Seit über 50
Jahren ungewöhnlich aktiv
von Rainer Kayser
23. Oktober 2003
Einem Team aus finnischen und deutschen Wissenschaftlern ist es mit
Hilfe eines Tricks und des grönländischen Eises gelungen, die Zahl der
Sonnenflecken - und damit die Aktivität der Sonne - bis in das neunte
Jahrhundert zu rekonstruieren. Das überraschende Ergebnis: Noch nie zeigte
die Sonne in den letzten 1150 Jahren so viele Flecken wie seit 1940.
Die Sonne (hier am 25. Juni 2003): Seit 1940 ungewöhnlich aktiv.
Foto:
ESA/NASA/SOHO |
Bohrkerne aus dem ewigen Eis von Grönland und der Antarktis belegen,
dass unsere Sonne seit 60 Jahren ungewöhnlich aktiv ist. Das berichtet
jetzt ein Team finnischer und deutscher Forscher, die aus den
Ablagerungen des Isotops Beryllium-10 in dem Eis die Anzahl der
Sonnenflecken bis in das neunte Jahrhundert zurück ermittelt haben. In
dem gesamten von ihrer Untersuchung abgedeckten Zeitraum von 1150 Jahren
zeigte die Sonne niemals so viele Flecken wie seit 1940.

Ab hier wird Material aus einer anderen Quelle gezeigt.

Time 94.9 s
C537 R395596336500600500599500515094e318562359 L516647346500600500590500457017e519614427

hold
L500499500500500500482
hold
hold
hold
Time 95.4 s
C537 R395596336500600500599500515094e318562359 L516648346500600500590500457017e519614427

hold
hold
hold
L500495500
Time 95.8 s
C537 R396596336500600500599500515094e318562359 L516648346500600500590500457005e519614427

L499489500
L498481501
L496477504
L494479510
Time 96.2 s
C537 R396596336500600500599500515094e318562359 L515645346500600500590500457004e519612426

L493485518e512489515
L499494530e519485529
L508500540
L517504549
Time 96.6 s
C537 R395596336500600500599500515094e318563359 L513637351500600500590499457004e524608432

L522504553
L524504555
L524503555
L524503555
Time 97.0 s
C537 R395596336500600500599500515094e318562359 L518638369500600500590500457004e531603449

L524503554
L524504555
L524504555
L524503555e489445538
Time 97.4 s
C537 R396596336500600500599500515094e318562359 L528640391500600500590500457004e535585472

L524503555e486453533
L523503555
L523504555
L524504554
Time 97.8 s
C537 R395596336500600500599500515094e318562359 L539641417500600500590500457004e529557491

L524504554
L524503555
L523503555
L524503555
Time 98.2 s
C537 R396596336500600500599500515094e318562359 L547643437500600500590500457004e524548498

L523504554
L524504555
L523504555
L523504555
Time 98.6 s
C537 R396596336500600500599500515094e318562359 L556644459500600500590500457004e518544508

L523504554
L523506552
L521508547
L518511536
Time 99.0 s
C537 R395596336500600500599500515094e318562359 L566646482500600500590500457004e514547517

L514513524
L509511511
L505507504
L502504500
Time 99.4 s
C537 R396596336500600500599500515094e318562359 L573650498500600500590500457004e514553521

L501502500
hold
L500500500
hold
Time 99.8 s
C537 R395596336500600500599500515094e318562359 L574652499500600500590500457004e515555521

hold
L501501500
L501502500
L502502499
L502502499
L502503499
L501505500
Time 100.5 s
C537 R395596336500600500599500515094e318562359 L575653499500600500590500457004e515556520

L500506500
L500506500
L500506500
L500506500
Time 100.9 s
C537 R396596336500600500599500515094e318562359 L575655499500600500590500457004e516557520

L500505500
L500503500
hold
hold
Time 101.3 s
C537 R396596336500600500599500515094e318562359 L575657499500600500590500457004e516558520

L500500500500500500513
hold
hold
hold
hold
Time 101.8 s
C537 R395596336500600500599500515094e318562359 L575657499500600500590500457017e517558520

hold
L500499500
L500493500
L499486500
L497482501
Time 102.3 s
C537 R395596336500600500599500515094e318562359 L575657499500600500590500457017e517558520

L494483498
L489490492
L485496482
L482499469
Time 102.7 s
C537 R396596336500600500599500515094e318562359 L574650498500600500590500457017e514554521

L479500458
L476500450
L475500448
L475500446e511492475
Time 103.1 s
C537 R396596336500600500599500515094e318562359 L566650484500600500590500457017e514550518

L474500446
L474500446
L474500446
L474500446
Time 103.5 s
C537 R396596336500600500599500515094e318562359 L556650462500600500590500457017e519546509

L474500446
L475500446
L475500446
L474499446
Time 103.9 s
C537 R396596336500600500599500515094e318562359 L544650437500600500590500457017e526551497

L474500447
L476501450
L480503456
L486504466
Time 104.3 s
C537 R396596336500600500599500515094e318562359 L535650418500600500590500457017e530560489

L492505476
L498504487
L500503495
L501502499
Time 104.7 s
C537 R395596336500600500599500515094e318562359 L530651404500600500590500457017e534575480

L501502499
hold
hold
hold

Die Aktivität der Sonne - Sonnenflecken, Protuberanzen und koronale
Massenauswürfe - unterliegt vielfachen Schwankungen. So variiert die
Anzahl der Flecken mit dem elfjährigen magnetischen Zyklus der Sonne. Es
ist daher schwierig, Aussagen über langfristige Tendenzen der
Sonnenaktivität zu machen. Auf Basis direkter Beobachtungen lässt sich
die Anzahl der Sonnenflecken lediglich bis 1610 zurückverfolgen, bis zu
den ersten Sonnenbeobachtungen durch Galileo Galilei.
Doch die Sonnenaktivität lässt sich auch auf indirekte Weise messen.
Eine magnetisch aktivere Sonne nämlich führt zu einer stärkeren Abwehr
der von außen in das Sonnensystem eindringenden kosmischen Strahlung.
Dadurch sinkt die Produktion von Beryllium-10-Atomen in der
Erdatmosphäre durch die hochenergetischen Teilchen der kosmischen
Strahlung. Beryllium-10 lagert sich auf der Erde ab - und diese
Ablagerungen sind unverfälscht im Eis der Antarktis und Grönlands
erhalten.
Auf diese Weise konnten Ilya Usoskin und seine Kollegen von der
Universität Oulo in Finnland und dem Max-Planck-Institut für Aeronomie
in Katlenburg-Lindau die Sonnenaktivität bis zurück in das Jahr 850
bestimmen. Ihre Analyse ist auch für die Klimaforscher von Interesse:
Seit langem ist heftig umstritten, welchen Einfluss die Sonne auf die in
den letzten Jahrzehnten beobachtete globale Erwärmung hat.